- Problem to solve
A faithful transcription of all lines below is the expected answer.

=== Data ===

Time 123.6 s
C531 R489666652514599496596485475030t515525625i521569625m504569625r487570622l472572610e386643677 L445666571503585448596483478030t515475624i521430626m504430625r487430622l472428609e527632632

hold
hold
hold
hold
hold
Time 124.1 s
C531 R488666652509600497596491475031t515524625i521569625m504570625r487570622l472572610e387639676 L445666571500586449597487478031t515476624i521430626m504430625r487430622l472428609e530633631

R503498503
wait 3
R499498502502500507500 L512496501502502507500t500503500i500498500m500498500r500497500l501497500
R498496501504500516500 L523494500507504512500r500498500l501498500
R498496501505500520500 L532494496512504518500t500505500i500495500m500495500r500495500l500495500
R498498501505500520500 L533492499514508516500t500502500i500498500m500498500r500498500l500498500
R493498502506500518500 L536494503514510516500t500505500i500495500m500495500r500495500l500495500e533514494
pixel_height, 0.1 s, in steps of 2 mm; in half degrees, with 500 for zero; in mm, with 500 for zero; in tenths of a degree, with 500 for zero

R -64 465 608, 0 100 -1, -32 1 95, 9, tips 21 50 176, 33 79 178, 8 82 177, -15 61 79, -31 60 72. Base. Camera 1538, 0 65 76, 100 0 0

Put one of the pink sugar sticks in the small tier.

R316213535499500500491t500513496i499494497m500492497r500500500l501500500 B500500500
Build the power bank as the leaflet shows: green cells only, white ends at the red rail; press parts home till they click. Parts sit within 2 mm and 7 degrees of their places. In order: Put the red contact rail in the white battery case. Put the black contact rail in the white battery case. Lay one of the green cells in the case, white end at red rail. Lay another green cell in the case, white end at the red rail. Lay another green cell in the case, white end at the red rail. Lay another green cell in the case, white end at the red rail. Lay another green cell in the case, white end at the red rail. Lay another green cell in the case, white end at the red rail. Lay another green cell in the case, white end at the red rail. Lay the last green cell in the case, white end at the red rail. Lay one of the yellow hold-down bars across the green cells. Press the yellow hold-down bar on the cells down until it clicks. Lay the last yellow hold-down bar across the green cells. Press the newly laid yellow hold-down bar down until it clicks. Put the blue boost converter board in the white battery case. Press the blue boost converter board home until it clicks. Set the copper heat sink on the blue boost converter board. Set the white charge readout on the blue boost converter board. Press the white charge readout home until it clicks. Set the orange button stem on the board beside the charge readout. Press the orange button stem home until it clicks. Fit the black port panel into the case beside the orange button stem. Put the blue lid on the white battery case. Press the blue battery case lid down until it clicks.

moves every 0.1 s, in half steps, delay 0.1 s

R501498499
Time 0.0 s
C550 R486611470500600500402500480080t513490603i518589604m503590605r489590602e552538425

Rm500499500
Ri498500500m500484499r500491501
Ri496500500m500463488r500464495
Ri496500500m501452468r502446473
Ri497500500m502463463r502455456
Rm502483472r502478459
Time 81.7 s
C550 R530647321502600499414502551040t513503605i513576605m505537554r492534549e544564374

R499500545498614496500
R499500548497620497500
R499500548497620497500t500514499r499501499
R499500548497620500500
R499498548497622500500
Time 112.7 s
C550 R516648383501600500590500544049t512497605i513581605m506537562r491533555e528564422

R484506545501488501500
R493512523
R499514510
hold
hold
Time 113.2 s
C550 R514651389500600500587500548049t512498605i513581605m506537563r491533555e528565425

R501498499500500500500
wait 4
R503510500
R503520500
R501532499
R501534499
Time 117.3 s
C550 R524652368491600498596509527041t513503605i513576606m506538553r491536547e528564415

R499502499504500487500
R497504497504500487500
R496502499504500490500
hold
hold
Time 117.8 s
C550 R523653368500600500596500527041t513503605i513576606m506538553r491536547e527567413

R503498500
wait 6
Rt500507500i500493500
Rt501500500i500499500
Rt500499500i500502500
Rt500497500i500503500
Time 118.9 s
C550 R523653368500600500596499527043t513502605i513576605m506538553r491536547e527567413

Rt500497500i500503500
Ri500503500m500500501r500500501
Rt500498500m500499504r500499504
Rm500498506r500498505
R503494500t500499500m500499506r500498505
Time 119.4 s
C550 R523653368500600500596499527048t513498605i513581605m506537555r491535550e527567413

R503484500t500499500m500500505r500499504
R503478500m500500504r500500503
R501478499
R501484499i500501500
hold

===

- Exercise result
Time 123.6 s
C531 R489666652514599496596485475030t515525625i521569625m504569625r487570622l472572610e386643677 L445666571503585448596483478030t515475624i521430626m504430625r487430622l472428609e527632632

hold
hold
hold
hold
hold
Time 124.1 s
C531 R488666652509600497596491475031t515524625i521569625m504570625r487570622l472572610e387639676 L445666571500586449597487478031t515476624i521430626m504430625r487430622l472428609e530633631

R503498503
wait 3
R499498502502500507500 L512496501502502507500t500503500i500498500m500498500r500497500l501497500
R498496501504500516500 L523494500507504512500r500498500l501498500
R498496501505500520500 L532494496512504518500t500505500i500495500m500495500r500495500l500495500
R498498501505500520500 L533492499514508516500t500502500i500498500m500498500r500498500l500498500
R493498502506500518500 L536494503514510516500t500505500i500495500m500495500r500495500l500495500e533514494
pixel_height, 0.1 s, in steps of 2 mm; in half degrees, with 500 for zero; in mm, with 500 for zero; in tenths of a degree, with 500 for zero

R -64 465 608, 0 100 -1, -32 1 95, 9, tips 21 50 176, 33 79 178, 8 82 177, -15 61 79, -31 60 72. Base. Camera 1538, 0 65 76, 100 0 0

Put one of the pink sugar sticks in the small tier.

R316213535499500500491t500513496i499494497m500492497r500500500l501500500 B500500500
Build the power bank as the leaflet shows: green cells only, white ends at the red rail; press parts home till they click. Parts sit within 2 mm and 7 degrees of their places. In order: Put the red contact rail in the white battery case. Put the black contact rail in the white battery case. Lay one of the green cells in the case, white end at red rail. Lay another green cell in the case, white end at the red rail. Lay another green cell in the case, white end at the red rail. Lay another green cell in the case, white end at the red rail. Lay another green cell in the case, white end at the red rail. Lay another green cell in the case, white end at the red rail. Lay another green cell in the case, white end at the red rail. Lay the last green cell in the case, white end at the red rail. Lay one of the yellow hold-down bars across the green cells. Press the yellow hold-down bar on the cells down until it clicks. Lay the last yellow hold-down bar across the green cells. Press the newly laid yellow hold-down bar down until it clicks. Put the blue boost converter board in the white battery case. Press the blue boost converter board home until it clicks. Set the copper heat sink on the blue boost converter board. Set the white charge readout on the blue boost converter board. Press the white charge readout home until it clicks. Set the orange button stem on the board beside the charge readout. Press the orange button stem home until it clicks. Fit the black port panel into the case beside the orange button stem. Put the blue lid on the white battery case. Press the blue battery case lid down until it clicks.

moves every 0.1 s, in half steps, delay 0.1 s

R501498499
Time 0.0 s
C550 R486611470500600500402500480080t513490603i518589604m503590605r489590602e552538425

Rm500499500
Ri498500500m500484499r500491501
Ri496500500m500463488r500464495
Ri496500500m501452468r502446473
Ri497500500m502463463r502455456
Rm502483472r502478459
Time 81.7 s
C550 R530647321502600499414502551040t513503605i513576605m505537554r492534549e544564374

R499500545498614496500
R499500548497620497500
R499500548497620497500t500514499r499501499
R499500548497620500500
R499498548497622500500
Time 112.7 s
C550 R516648383501600500590500544049t512497605i513581605m506537562r491533555e528564422

R484506545501488501500
R493512523
R499514510
hold
hold
Time 113.2 s
C550 R514651389500600500587500548049t512498605i513581605m506537563r491533555e528565425

R501498499500500500500
wait 4
R503510500
R503520500
R501532499
R501534499
Time 117.3 s
C550 R524652368491600498596509527041t513503605i513576606m506538553r491536547e528564415

R499502499504500487500
R497504497504500487500
R496502499504500490500
hold
hold
Time 117.8 s
C550 R523653368500600500596500527041t513503605i513576606m506538553r491536547e527567413

R503498500
wait 6
Rt500507500i500493500
Rt501500500i500499500
Rt500499500i500502500
Rt500497500i500503500
Time 118.9 s
C550 R523653368500600500596499527043t513502605i513576605m506538553r491536547e527567413

Rt500497500i500503500
Ri500503500m500500501r500500501
Rt500498500m500499504r500499504
Rm500498506r500498505
R503494500t500499500m500499506r500498505
Time 119.4 s
C550 R523653368500600500596499527048t513498605i513581605m506537555r491535550e527567413

R503484500t500499500m500500505r500499504
R503478500m500500504r500500503
R501478499
R501484499i500501500
hold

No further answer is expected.